Quickstart

It’s time to write your first REST API. This guide assumes you have a working understanding of aiohttp, and that you have already installed aiohttp_rest_api.

Kicking off demo REST API app

Create and empty directory and put there files in following order

/
  - main.py
  /endpoints
    - __init__.py
    - demo_endpoint.py
  • main.py creates aiohttp app and connects API endpoints to it
  • /endpoints — a python module with API endpoints
  • /endpoints/demo_endpoint.py — a sample API endpoint

Put the following content into the files

main.py:

import os
from aiohttp import web
from aiohttp_rest_api.loader import load_and_connect_all_endpoints_from_folder, get_swagger_documentation
from aiohttp_rest_api.swagger import setup_swagger

import logging
logging.basicConfig(level=logging.DEBUG)

app = web.Application()
load_and_connect_all_endpoints_from_folder(
    path='{0}/{1}'.format(os.path.dirname(os.path.realpath(__file__)), 'endpoints'),
    app=app,
    version_prefix='v1'
)

setup_swagger(app, swagger_info=get_swagger_documentation())

web.run_app(app)

/endpoints/demo_endpoint.py:

from typing import List

from aiohttp.web_response import Response
from aiohttp.web import Request

from aiohttp_rest_api.rest_endpoint import AioHTTPRestEndpoint
from aiohttp_rest_api.responses import respond_with_plaintext


class DemoEndpoint(AioHTTPRestEndpoint):

    def connected_routes(self) -> List[str]:
        """
        """
        return [
            '/demo'
        ]

    async def get(self, request: Request) -> Response:
        """
        ---
        description: Method returns a crypto key for device registration. Each key can be used only once
        produces:
        - application/protobuf
        responses:
            "200":
                description: successful operation. Secret key was produced
        """

        return respond_with_plaintext('Hello world')
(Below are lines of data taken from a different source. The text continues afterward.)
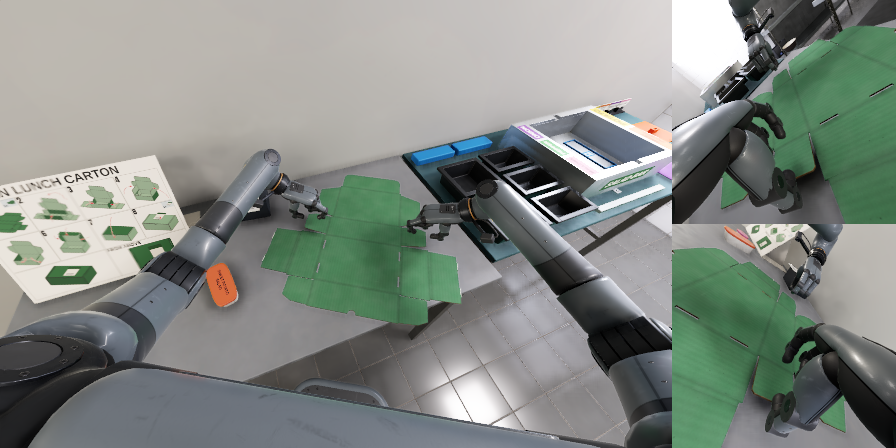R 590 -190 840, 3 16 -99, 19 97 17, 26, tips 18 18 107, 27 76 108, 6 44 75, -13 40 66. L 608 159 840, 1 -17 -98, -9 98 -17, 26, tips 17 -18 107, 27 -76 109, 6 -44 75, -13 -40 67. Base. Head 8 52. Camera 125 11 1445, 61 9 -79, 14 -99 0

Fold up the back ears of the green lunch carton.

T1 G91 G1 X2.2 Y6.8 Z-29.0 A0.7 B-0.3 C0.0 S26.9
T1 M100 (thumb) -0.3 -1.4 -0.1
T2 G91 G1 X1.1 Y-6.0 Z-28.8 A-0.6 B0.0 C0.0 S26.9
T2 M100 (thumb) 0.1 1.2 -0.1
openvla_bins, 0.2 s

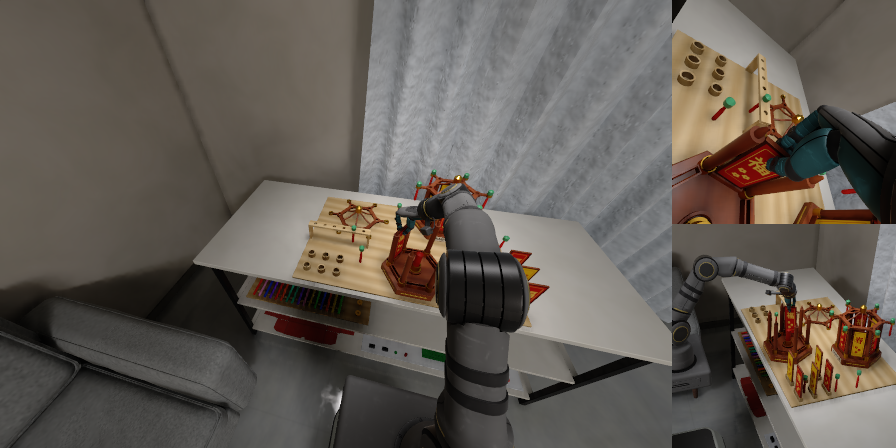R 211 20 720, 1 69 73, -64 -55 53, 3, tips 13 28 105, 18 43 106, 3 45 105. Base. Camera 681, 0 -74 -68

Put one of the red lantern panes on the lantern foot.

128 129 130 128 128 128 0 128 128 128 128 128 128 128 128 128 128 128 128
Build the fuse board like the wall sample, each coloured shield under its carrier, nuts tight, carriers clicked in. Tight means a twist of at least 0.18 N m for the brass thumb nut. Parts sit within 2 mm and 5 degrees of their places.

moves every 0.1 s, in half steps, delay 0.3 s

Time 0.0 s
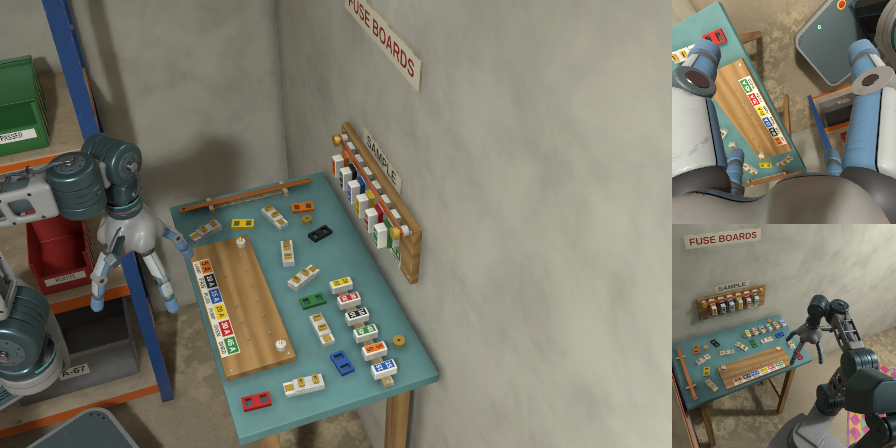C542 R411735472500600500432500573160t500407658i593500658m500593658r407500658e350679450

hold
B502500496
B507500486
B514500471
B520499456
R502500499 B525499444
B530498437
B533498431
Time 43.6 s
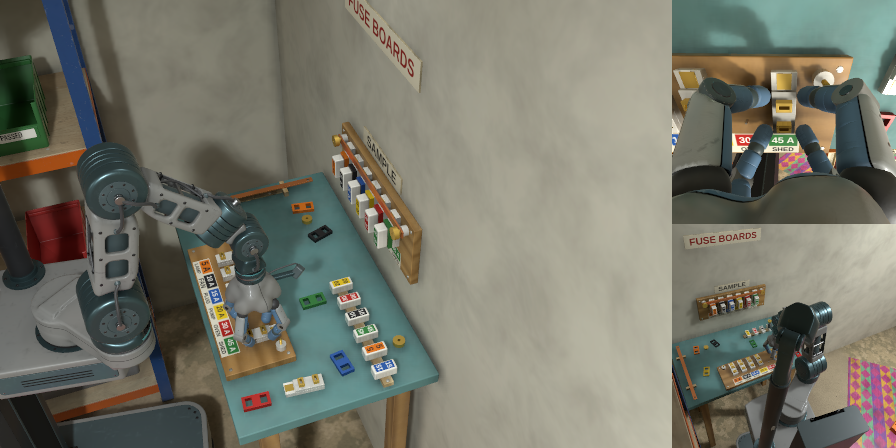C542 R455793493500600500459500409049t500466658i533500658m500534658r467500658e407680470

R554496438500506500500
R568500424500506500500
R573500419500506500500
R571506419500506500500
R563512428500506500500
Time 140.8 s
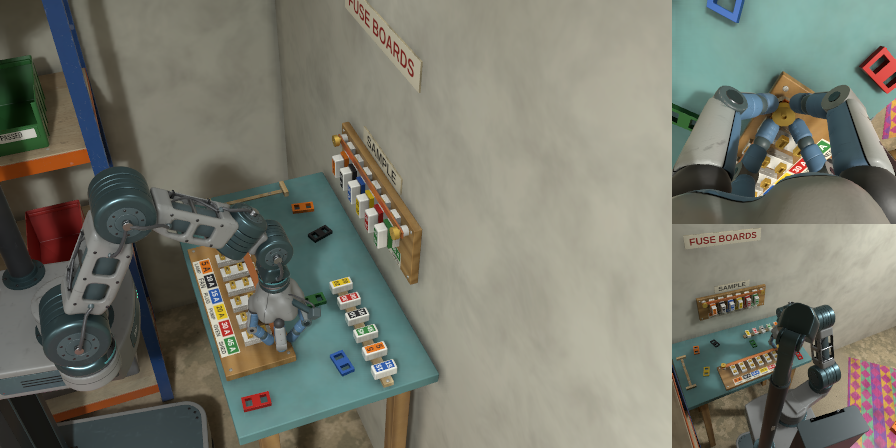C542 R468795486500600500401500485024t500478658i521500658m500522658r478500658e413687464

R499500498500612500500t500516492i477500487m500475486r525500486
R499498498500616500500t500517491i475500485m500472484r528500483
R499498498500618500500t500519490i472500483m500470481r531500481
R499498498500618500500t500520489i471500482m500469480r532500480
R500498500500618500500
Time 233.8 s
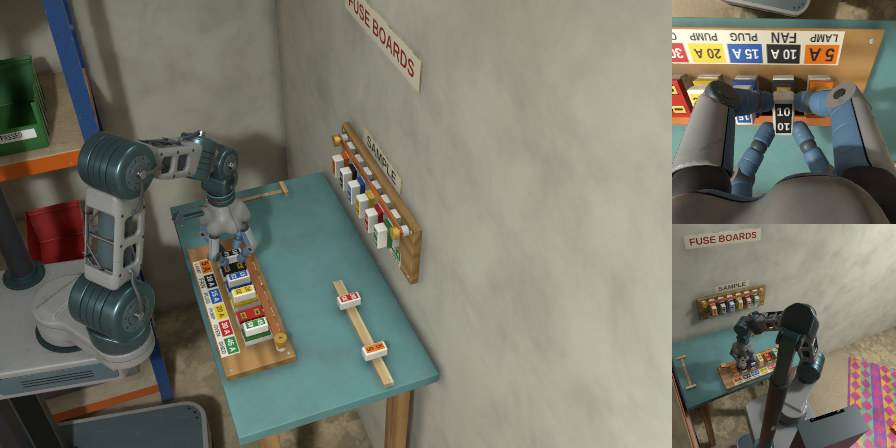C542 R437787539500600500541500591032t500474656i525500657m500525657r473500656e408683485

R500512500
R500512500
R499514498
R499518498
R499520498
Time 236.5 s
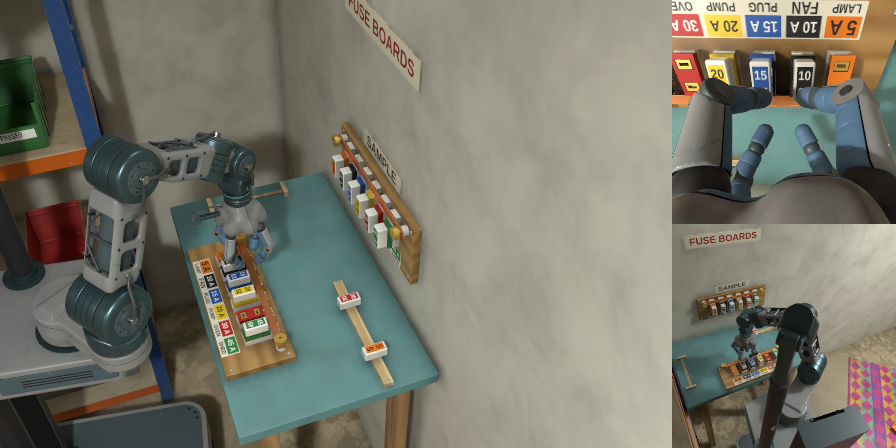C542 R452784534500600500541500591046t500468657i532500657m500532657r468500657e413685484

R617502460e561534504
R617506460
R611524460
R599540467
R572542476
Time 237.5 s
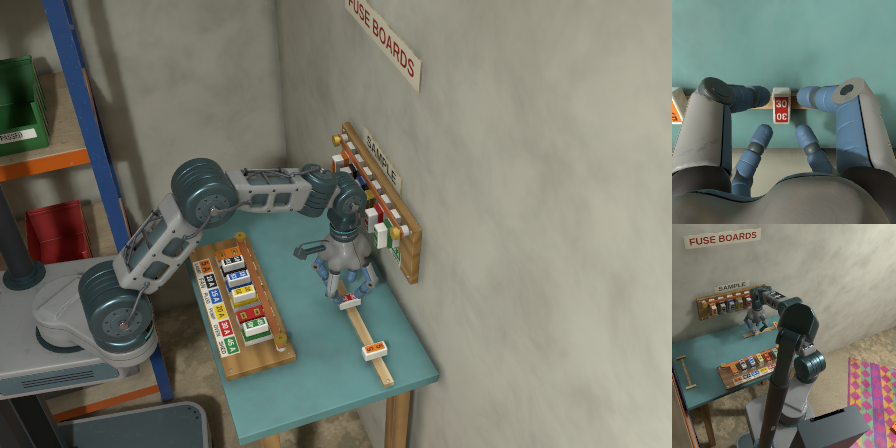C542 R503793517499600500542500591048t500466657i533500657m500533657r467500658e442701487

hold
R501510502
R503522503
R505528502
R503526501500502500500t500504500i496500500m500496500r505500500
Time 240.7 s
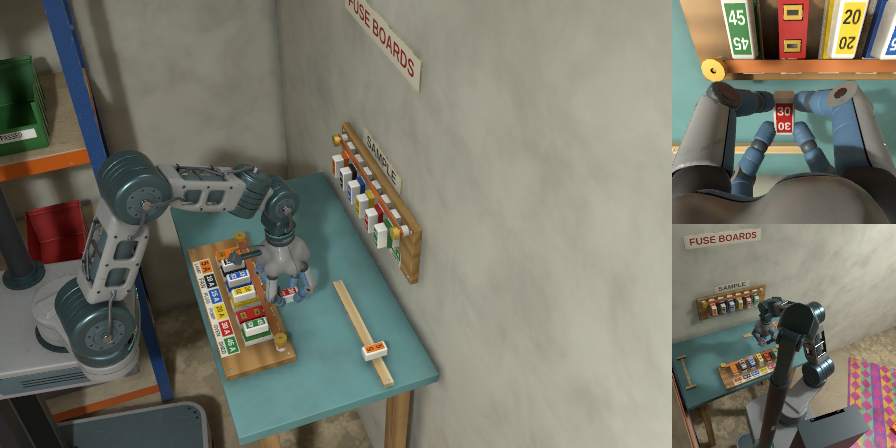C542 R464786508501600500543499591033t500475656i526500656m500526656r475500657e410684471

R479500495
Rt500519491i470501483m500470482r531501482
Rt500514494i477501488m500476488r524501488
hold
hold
And after that you can start your server:

$ python main.py
======== Running on http://0.0.0.0:8080 ========
(Press CTRL+C to quit)

And that’s it! Swagger documentation is going to be available on http://127.0.0.1:8080/doc

How demo example works

Every API endpoint is a class s deriving from AioHTTPRestEndpoint class.

In your endpoint class you have to specify a few methods.
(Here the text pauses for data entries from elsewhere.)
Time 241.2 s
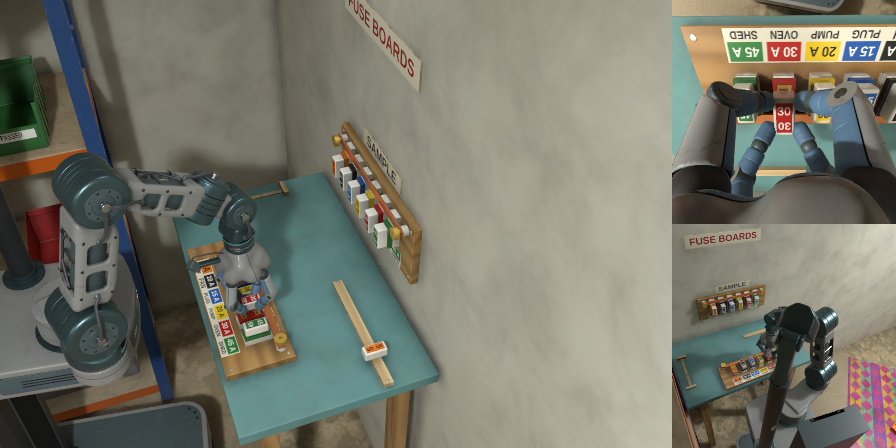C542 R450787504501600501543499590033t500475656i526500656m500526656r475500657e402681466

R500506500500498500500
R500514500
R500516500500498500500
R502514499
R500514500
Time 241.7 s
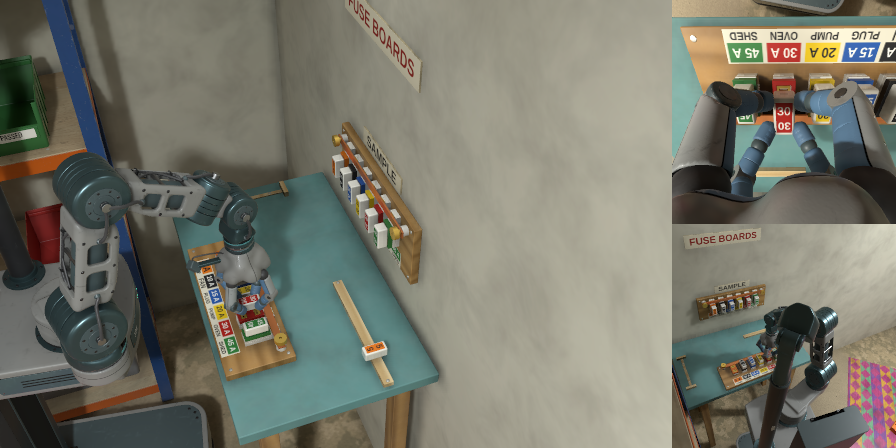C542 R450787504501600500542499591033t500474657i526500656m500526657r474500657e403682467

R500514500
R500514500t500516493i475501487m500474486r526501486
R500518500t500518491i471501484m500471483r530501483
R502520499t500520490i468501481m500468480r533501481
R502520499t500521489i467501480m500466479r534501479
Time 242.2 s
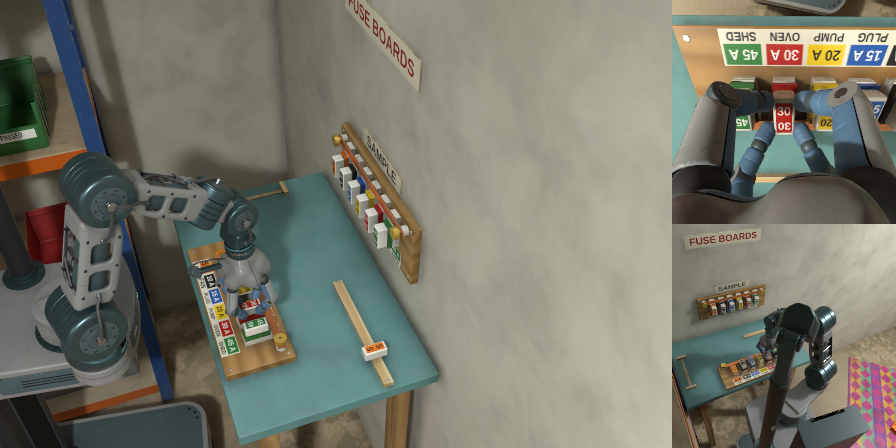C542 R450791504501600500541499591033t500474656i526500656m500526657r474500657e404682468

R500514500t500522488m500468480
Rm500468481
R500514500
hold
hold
  • connected_routes() returns a list of URIs for endpoints.
  • get(self, request: Request), post(self, request: Request), put(self, request: Request), path(self, request: Request), delete(self, request: Request) methods for GET, POST, PUT, PATCH, DELETE requests respectively.
    • Each method accepts aiohttp.web.Request object as a default parameter.

After specifying your API endpoints you have to load all your classes and connect them with aiohttp.web.Application

load_and_connect_all_endpoints_from_folder(
    path='{0}/{1}'.format(os.path.dirname(os.path.realpath(__file__)), 'endpoints'),
    app=app,
    version_prefix='v1'
)

This code loads and initializes all endpoints from endpoints directory. It also creates URLs for each endpoint. It also supports versioning for APIs. In this example each API endpoint will get the URI with v1 prefix. So if you created an API resource connected to /demo and with version v1 final URI will be /v1/demo.
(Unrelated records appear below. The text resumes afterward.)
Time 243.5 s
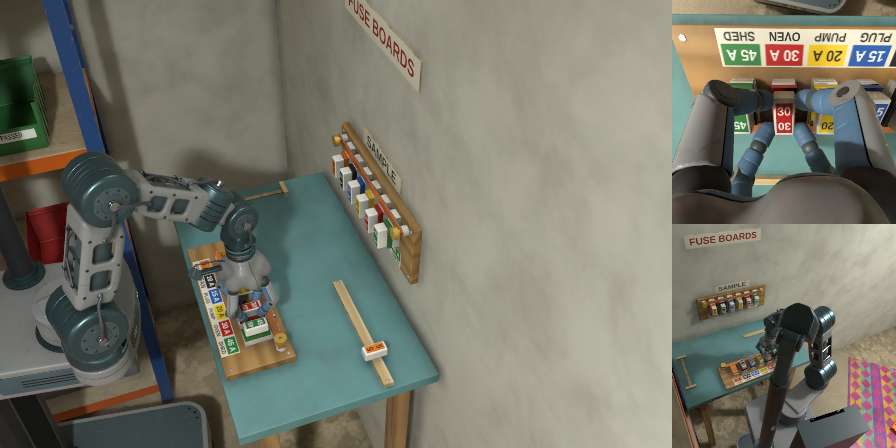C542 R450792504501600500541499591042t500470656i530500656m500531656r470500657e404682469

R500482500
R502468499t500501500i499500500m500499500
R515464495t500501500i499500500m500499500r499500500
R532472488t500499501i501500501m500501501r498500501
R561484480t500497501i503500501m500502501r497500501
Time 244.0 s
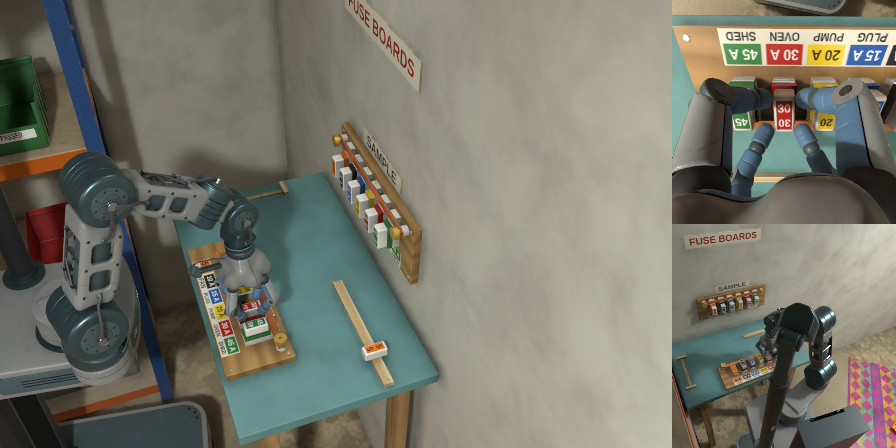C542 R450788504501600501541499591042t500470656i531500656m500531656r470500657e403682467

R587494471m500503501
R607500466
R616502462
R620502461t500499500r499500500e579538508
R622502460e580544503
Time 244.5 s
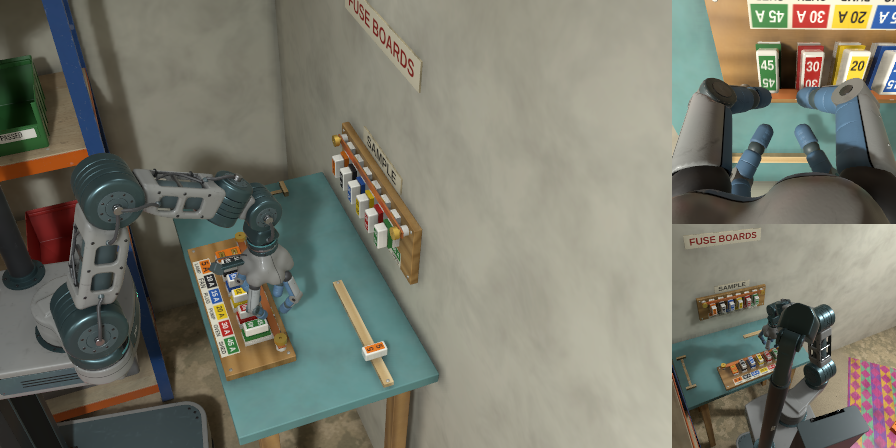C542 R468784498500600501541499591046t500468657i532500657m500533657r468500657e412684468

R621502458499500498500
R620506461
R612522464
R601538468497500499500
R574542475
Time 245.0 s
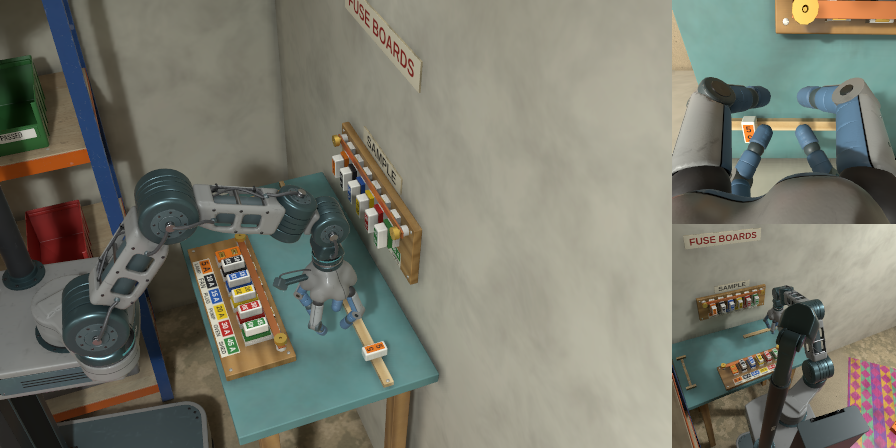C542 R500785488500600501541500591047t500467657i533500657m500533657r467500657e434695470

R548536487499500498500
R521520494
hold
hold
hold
You also can enable Swagged documentation page just like that

setup_swagger(app, swagger_info=get_swagger_documentation())

Swagger documentation

Every HTTP-verb related method (get, post, put, path, delete) might documented via Swagger docstrings.

async def get(self, request: Request) -> Response:
    """
    ---
    description: Method returns a crypto key for device registration. Each key can be used only once
    produces:
    - application/protobuf
    responses:
        "200":
            description: successful operation. Secret key was produced
    """

    return respond_with_plaintext('Hello world')

Just add - - - separator and wright your Swagger documentation in YAML format right after it.